Kendra Cocksedge rêve d’un dernier titre avec la Nouvelle-Zélande avant sa retraite

Elle n’a pas la même aura que Ruby Tui ou Portia Woodman. Mais le coxsedge central est la marque des élections néo-zélandaises. Joueuse la plus capée de l’histoire des Black Ferns (66 sélections), la demi de mêlée a débuté sa carrière internationale en 2007. Elle n’avait que 19 ans.

Aujourd’hui, Coxedge est l’un des mécènes du groupe néo-zélandais en mission.

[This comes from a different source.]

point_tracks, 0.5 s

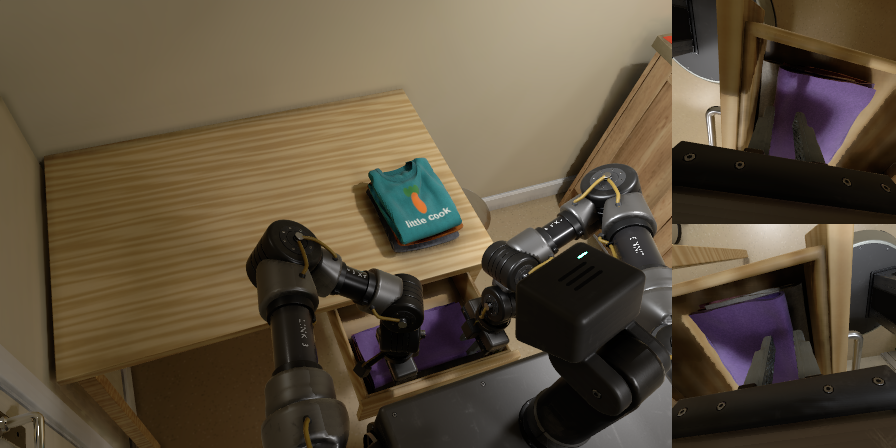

La générale kiwi a bien l’intention de mener ses troupes vers une victoire historique à domicile alors qu’elle décide de raccrocher ses crampons à l’issue de la compétition pour sa dernière aventure. Sur les cinq titres mondiaux que la Nouvelle-Zélande a déjà remportés, le barreur a remporté deux titres en 2010 et 2017.

Un rôle clé dans le système néo-zélandais

“C’est une grande joueuse avec une belle carrière, Pauline affrontera Burden en demi-finale à Eden Park samedi. C’est une fille inspirante, qui a une vision très positive du jeu et qui motive son équipe. Il a fait sensation en Nouvelle-Zélande. J’espère que sa carrière se terminera samedi (rires). »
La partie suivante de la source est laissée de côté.